Sons who acquired mixed mitochondrial genomes presented a slightly more complex picture. The ability to pass on paternal DNA seemed to be a dominant trait, or one that requires a gene from only one parent to show itself in offspring. This meant that some of the men who had inherited hybrid mitochondrial genomes were able to transfer them into their children, who displayed even more diversity as they mixed Dad’s genes with Mom’s. But not all men with mixtures retained this ability, leading to occasional dead-ends.
Exactly how paternal mitochondrial DNA infiltrates the embryo still isn’t entirely clear. It’s definitely a genetic trait—but not one, ironically, found in the mitochondrial genome itself. In fact, apart from the unusual mode of inheritance, there don’t seem to be any defects present in any of these patients’ mitochondria. Instead, whatever allows dads to deposit their mitochondrial DNA in their offspring is likely a mutation encoded in the nucleus—where things are supposed to come from both mom and dad.
Florence Marlow, a developmental biologist at the Icahn School of Medicine at Mount Sinai who was not involved in the research, theorizes that the anomaly could be at the step where the mitochondria of sperm are normally tagged for destruction. If this labeling step never occurs, she explains, the fertilized egg has no way of identifying and eliminating these paternal interlopers—meaning Dad’s mitochondria get a clear pass to proceed alongside Mom’s.
Since putting together their initial findings, Huang and his team have already identified several more candidate families with mixed mitochondrial DNA. According to his preliminary estimates, this phenomenon may be present in as many as 1 in every 5,000 people. While Wang stresses that more research by other groups is needed to confirm these numbers, the work from Huang’s team indicates that paternal transmission of mitochondria may be far more widespread than researchers once thought.
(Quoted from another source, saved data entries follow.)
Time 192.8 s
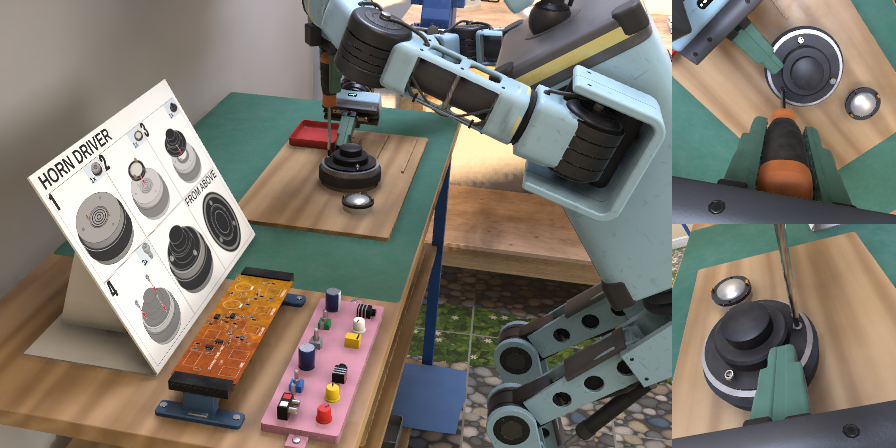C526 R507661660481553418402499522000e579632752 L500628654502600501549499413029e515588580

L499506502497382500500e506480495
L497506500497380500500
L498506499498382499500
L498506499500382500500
So how has this been overlooked for so long? “Most people have taken for granted that mitochondrial inheritance is strictly maternal,” Breton explains. “But sequencing techniques are so much more powerful than they were even just a few years ago.”
The possibility of paternal inheritance could also expand our options for assisted reproductive technology in the distant future. Huang’s group previously played a part in the successful conception and delivery of a “three-parent” baby in 2016. The child’s mother suffered from a mitochondrial disease, so Huang and his colleagues transferred her nuclear DNA into a donor egg, which had been stripped of its own chromosomes but could supply healthy mitochondria. This hybrid egg, containing the genetic information from two mothers, was then fertilized with the father’s sperm.
In theory, Breton says, if paternal mitochondria are viable, they could be added to—or perhaps even replace—defective maternal mitochondria, obviating the need for a third parent.
But that’s a big if, especially considering that the mitochondrial DNA of sperm is more prone to mutation. We’re far from understanding the full repercussions of inheriting bi-parental mitochondria under natural circumstances, much less through artificial medical procedures, many of which are likely to fuel continued debates on ethics.
For now, maternal inheritance of mitochondrial DNA is still the norm. But simply expanding our view of genetic inheritance opens up countless doors. “These results will change the way we describe mitochondrial inheritance,” Breton says. “I’m 100 percent sure we’ll find more cases like these in the future.”